Japanese Prime Minister Shinzo Abe, center, arrives at Andrews Air Force Base, Md., Thursday, Feb. 21, 2013. The Japanese prime minister is meeting President Barack Obama on Friday. (AP Photo/Manuel Balce Ceneta)
WASHINGTON (AP) — President Barack Obama is welcoming Japan's new prime minister to the White House to reinforce a core U.S. alliance at a time of high tension stoked by a Japan-China territorial dispute and a North Korean nuclear test.
Shinzo Abe is a nationalist and a keen advocate of stronger relations with Washington that have assumed more importance for Tokyo as it has locked horns in recent months with emerging power China over the control of unoccupied islands in the resource-rich seas between them.

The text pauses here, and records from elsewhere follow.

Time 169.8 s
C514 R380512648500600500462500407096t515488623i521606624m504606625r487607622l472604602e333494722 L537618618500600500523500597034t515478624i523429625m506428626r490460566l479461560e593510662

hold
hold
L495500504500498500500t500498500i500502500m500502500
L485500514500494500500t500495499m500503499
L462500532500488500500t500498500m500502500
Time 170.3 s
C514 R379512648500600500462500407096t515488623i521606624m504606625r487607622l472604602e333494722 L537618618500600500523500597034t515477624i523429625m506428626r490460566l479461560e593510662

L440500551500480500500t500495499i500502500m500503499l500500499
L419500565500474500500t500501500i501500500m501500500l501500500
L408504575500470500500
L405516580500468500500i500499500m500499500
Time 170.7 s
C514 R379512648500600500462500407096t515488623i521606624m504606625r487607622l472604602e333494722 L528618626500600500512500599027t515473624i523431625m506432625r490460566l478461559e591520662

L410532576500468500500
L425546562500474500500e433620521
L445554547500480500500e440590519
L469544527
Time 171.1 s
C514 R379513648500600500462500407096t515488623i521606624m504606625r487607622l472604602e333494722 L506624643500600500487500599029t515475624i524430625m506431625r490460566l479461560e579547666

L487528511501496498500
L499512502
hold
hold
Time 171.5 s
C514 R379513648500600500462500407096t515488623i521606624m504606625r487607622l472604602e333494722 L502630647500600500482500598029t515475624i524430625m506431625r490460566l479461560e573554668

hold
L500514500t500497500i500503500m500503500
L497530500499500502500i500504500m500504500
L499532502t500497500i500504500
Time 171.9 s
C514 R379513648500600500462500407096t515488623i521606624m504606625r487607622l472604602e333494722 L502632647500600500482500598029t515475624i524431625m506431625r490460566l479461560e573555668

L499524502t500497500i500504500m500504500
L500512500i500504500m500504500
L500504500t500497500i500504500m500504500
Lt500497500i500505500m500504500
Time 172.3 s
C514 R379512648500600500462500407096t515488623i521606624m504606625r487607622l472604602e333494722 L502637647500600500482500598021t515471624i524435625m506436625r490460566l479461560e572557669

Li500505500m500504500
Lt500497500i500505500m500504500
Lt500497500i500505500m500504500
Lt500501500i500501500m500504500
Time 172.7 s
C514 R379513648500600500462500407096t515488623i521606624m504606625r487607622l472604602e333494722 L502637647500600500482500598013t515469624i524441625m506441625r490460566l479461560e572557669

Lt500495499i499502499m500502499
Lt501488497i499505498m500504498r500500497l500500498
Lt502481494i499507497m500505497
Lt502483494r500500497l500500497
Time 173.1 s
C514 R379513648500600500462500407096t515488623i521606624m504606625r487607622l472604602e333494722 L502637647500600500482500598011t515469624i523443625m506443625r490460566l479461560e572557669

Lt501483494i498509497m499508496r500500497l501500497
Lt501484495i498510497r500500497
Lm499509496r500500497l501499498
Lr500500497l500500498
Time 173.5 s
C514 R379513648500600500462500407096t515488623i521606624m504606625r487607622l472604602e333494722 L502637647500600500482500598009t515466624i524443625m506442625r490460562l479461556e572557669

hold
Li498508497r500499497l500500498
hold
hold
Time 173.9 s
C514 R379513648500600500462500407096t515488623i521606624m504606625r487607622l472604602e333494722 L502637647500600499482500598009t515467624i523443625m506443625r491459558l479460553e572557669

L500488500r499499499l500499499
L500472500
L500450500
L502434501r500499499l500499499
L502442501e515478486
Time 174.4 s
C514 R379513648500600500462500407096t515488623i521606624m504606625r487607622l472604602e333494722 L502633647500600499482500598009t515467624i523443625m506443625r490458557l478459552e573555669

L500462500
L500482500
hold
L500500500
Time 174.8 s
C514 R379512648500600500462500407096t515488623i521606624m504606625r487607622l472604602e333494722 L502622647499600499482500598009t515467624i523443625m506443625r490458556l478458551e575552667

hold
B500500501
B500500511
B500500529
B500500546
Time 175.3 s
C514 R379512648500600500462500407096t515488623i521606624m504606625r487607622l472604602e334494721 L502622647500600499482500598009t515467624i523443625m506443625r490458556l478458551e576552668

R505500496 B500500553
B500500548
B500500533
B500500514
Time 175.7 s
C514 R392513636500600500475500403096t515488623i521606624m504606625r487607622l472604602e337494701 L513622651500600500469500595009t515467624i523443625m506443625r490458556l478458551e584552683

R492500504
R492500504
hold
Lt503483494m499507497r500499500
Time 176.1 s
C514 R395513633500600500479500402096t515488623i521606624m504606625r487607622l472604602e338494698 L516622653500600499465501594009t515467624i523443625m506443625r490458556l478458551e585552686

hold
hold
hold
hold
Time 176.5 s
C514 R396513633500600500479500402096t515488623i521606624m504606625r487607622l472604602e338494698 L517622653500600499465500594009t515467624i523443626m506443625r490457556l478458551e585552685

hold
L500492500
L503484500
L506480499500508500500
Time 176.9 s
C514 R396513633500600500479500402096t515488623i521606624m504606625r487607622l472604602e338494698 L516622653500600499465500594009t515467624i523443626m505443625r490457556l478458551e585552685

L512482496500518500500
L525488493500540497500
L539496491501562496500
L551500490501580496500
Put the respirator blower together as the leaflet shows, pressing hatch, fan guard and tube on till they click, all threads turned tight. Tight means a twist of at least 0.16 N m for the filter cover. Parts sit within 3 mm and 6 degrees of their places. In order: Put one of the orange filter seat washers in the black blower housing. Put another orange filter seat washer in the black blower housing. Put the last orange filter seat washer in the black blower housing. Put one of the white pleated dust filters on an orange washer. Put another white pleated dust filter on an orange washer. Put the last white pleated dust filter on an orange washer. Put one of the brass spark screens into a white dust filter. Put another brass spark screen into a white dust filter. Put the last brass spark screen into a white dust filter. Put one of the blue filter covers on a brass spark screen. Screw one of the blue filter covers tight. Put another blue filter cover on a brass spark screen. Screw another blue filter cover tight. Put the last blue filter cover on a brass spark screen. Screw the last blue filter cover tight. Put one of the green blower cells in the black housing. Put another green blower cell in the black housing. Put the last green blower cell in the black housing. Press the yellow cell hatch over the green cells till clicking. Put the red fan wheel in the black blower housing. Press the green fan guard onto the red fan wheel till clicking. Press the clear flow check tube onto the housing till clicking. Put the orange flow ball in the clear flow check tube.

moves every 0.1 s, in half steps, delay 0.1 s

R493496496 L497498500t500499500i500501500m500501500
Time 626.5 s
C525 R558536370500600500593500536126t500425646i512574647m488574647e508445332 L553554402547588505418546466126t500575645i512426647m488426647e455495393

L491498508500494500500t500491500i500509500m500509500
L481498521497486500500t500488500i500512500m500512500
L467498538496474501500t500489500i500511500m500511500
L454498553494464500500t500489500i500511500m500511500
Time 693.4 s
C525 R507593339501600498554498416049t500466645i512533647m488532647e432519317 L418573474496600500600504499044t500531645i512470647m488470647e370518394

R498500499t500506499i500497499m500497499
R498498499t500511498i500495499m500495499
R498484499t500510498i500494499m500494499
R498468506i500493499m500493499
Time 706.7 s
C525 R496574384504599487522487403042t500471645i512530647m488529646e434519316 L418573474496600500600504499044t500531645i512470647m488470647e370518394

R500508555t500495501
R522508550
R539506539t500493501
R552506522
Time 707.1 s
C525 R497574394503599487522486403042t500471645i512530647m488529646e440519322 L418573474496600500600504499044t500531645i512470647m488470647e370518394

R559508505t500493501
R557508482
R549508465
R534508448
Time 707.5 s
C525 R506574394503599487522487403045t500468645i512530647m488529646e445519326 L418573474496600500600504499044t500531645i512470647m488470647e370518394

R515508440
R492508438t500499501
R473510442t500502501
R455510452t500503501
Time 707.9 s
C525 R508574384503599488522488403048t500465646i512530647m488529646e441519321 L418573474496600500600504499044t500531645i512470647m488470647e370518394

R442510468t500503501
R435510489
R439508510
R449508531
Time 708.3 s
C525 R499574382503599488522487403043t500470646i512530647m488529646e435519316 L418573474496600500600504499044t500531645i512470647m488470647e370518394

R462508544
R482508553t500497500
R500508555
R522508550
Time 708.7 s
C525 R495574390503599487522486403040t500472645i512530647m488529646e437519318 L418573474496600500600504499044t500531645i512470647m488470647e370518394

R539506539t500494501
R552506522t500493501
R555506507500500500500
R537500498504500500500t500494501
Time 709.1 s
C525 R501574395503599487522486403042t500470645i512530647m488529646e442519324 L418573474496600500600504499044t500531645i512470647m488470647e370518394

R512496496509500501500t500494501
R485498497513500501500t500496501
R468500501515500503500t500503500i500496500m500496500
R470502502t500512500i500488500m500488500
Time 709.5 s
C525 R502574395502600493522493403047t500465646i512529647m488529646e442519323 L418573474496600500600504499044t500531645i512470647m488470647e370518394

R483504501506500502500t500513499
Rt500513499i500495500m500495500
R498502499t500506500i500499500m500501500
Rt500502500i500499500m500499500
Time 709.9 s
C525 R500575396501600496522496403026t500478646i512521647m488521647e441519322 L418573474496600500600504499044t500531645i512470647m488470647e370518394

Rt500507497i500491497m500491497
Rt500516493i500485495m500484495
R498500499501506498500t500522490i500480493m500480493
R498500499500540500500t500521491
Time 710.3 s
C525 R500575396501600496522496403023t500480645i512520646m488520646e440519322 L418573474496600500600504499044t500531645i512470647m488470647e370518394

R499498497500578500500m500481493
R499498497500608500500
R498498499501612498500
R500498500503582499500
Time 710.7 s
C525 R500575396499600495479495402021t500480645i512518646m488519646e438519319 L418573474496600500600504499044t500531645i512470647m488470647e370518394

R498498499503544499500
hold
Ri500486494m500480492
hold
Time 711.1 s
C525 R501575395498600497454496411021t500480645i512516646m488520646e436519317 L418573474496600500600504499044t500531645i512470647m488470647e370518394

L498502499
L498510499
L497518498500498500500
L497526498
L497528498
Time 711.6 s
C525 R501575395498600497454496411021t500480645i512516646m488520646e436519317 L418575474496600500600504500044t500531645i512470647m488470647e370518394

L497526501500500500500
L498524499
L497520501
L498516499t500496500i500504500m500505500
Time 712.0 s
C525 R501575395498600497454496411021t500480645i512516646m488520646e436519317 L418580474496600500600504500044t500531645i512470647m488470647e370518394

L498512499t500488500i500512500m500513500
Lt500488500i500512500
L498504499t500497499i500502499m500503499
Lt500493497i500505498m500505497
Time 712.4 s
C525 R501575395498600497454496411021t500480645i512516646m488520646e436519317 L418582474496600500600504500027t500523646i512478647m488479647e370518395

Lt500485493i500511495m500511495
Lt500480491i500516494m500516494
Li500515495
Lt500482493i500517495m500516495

Abe, who arrived Thursday afternoon and will leave early Saturday, has been anxious for the Oval Office meeting since he returned to power after a convincing election victory in December for his second stint as prime minister since he resigned for health reasons in 2007 after serving for one year.
The U.S. partnership with Japan, which hosts about 50,000 American forces, is an enduring one and a cornerstone of Washington's Asia policy, but establishing a personal rapport between leaders has been difficult. As Japan has struggled with its prolonged economic malaise, there's been a rotating door of prime ministers. Abe is the fifth since Obama took office.
Abe's market-pleasing moves to stimulate Japan's economy — dubbed 'Abenomics' — have fueled hope of a recovery and are expected to be featured in a policy speech he will deliver at a Washington think tank Friday after his meeting and working lunch with Obama at the White House.
The U.S. will be gauging Tokyo's intent to join negotiations on the Trans-Pacific Partnership, a region-wide free trade pact being pushed by Washington. Abe may give pointers but is widely expected to hold back from such a commitment, which is opposed by most of his party and Japan's small but politically powerful farming lobby, at least until after key elections in July for the upper house.
Joe Hinrichs, Ford Motor Co.'s president of the Americas, said that Abe should be told to open Japan's automobile markets, because only about 4 percent of cars sold there are made by foreign auto companies.
"We hope the U.S. government will send a clear message that any future trade policy with Japan must ensure a level playing field and not come at the expense of American workers," he said Thursday.
On the security issues roiling northeast Asia, the U.S. and Japan will show solidarity in the face of North Korea's recent long-range rocket launches and last week's nuclear test, and reiterate their support for the U.N. Security Council to agree upon tougher sanctions against Pyongyang. They could also discuss military cooperation and missile defense.
More delicate will be how Obama and Abe address Japan's dispute with China over the Japanese-administered Senkaku islands that flared after Tokyo nationalized some of them in September. China also claims the tiny islands, which they call Diaoyu. It has stepped up patrols into what Japan considers its territorial waters, heightening concern that could spark a conflict. The tensions highlight the rivalry between China, the world's second-largest economy, and Japan, which is the third.
Tokyo accused China last month of locking weapons-guiding radar on a Japanese destroyer and a helicopter, in what it viewed as a dangerous escalation. Beijing accused Tokyo of fabricating the reports to smear China.
Abe will seek a reaffirmation of U.S. treaty obligations to help Japan in the event of conflict — spelled out in clear terms last month by then-Secretary of State Hillary Rodham Clinton, who said the U.S. opposes any unilateral actions seeking to undermine Japan's administration of the islands.
Obama will likely give that assurance but tread cautiously. The U.S. is at odds with China on many issues — Washington's growing concern over cybertheft is a clear example. But the U.S. wants to avoid a conflict in the region and is wary of alienating Beijing, whose support is needed to pressure North Korea over its nuclear and missile programs that potentially threaten the U.S.
Danny Russel, National Security Council senior director for Asia, said Obama will find it useful to get an update on the high-level contacts between Tokyo and Beijing.
"The president's focus, as you can imagine, is on the importance of managing these issues in a diplomatic way that lowers the tensions," Russel said in a briefing to reporters ahead of Abe's visit.
"Obama will not want to contribute to the impression that already exists in China that the U.S. and Japan are ganging up against China," said Robert Hathaway, director of the Asia program at the Wilson Center think tank in Washington.
AP Auto Writer Tom Krisher in Cleveland contributed to this report.